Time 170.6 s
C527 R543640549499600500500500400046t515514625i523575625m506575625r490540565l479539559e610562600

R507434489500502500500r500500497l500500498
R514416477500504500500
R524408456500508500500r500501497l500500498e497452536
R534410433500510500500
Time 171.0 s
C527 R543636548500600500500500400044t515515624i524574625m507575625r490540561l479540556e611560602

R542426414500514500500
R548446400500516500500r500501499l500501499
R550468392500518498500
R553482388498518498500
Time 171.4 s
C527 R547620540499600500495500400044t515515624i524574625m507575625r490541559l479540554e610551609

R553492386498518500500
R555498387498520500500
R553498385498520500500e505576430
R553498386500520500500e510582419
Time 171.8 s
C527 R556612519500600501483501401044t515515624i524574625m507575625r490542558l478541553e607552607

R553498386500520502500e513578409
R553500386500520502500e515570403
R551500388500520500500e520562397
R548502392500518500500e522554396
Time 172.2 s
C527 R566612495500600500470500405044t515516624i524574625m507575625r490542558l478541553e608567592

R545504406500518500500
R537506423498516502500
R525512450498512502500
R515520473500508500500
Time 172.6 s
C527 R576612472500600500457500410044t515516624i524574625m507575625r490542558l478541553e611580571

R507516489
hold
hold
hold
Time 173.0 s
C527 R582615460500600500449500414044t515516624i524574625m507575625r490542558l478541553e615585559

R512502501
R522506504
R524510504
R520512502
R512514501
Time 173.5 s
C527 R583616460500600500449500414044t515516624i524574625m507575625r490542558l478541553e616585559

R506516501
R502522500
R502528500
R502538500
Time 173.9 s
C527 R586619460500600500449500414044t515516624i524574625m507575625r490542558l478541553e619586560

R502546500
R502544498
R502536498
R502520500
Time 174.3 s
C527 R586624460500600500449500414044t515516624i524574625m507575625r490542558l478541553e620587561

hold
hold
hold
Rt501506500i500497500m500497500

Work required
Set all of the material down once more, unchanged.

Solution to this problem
Time 170.6 s
C527 R543640549499600500500500400046t515514625i523575625m506575625r490540565l479539559e610562600

R507434489500502500500r500500497l500500498
R514416477500504500500
R524408456500508500500r500501497l500500498e497452536
R534410433500510500500
Time 171.0 s
C527 R543636548500600500500500400044t515515624i524574625m507575625r490540561l479540556e611560602

R542426414500514500500
R548446400500516500500r500501499l500501499
R550468392500518498500
R553482388498518498500
Time 171.4 s
C527 R547620540499600500495500400044t515515624i524574625m507575625r490541559l479540554e610551609

R553492386498518500500
R555498387498520500500
R553498385498520500500e505576430
R553498386500520500500e510582419
Time 171.8 s
C527 R556612519500600501483501401044t515515624i524574625m507575625r490542558l478541553e607552607

R553498386500520502500e513578409
R553500386500520502500e515570403
R551500388500520500500e520562397
R548502392500518500500e522554396
Time 172.2 s
C527 R566612495500600500470500405044t515516624i524574625m507575625r490542558l478541553e608567592

R545504406500518500500
R537506423498516502500
R525512450498512502500
R515520473500508500500
Time 172.6 s
C527 R576612472500600500457500410044t515516624i524574625m507575625r490542558l478541553e611580571

R507516489
hold
hold
hold
Time 173.0 s
C527 R582615460500600500449500414044t515516624i524574625m507575625r490542558l478541553e615585559

R512502501
R522506504
R524510504
R520512502
R512514501
Time 173.5 s
C527 R583616460500600500449500414044t515516624i524574625m507575625r490542558l478541553e616585559

R506516501
R502522500
R502528500
R502538500
Time 173.9 s
C527 R586619460500600500449500414044t515516624i524574625m507575625r490542558l478541553e619586560

R502546500
R502544498
R502536498
R502520500
Time 174.3 s
C527 R586624460500600500449500414044t515516624i524574625m507575625r490542558l478541553e620587561

hold
hold
hold
Rt501506500i500497500m500497500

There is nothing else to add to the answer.